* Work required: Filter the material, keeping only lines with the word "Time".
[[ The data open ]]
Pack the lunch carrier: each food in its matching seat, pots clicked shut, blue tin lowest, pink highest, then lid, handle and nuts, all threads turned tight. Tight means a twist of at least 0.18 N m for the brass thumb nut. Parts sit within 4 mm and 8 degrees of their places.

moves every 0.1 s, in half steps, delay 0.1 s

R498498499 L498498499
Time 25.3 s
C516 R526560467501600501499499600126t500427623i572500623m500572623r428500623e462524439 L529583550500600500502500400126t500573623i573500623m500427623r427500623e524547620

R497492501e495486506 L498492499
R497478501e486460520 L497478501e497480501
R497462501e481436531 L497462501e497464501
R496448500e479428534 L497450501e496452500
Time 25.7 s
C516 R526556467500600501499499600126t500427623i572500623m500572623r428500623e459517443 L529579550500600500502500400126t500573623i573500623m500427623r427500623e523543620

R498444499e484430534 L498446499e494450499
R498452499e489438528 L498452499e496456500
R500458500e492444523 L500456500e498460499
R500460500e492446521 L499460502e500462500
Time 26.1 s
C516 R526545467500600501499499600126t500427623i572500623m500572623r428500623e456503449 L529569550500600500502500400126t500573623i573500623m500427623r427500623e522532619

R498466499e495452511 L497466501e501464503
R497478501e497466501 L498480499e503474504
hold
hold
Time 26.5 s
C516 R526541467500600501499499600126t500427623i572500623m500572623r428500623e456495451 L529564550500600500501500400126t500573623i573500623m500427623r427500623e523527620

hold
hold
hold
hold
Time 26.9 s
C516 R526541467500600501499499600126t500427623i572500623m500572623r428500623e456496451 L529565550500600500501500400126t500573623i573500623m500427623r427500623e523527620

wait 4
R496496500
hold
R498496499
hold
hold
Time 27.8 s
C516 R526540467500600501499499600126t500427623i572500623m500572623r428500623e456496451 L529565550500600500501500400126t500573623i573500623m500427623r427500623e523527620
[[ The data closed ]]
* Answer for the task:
Time 25.3 s
Time 25.7 s
Time 26.1 s
Time 26.5 s
Time 26.9 s
Time 27.8 s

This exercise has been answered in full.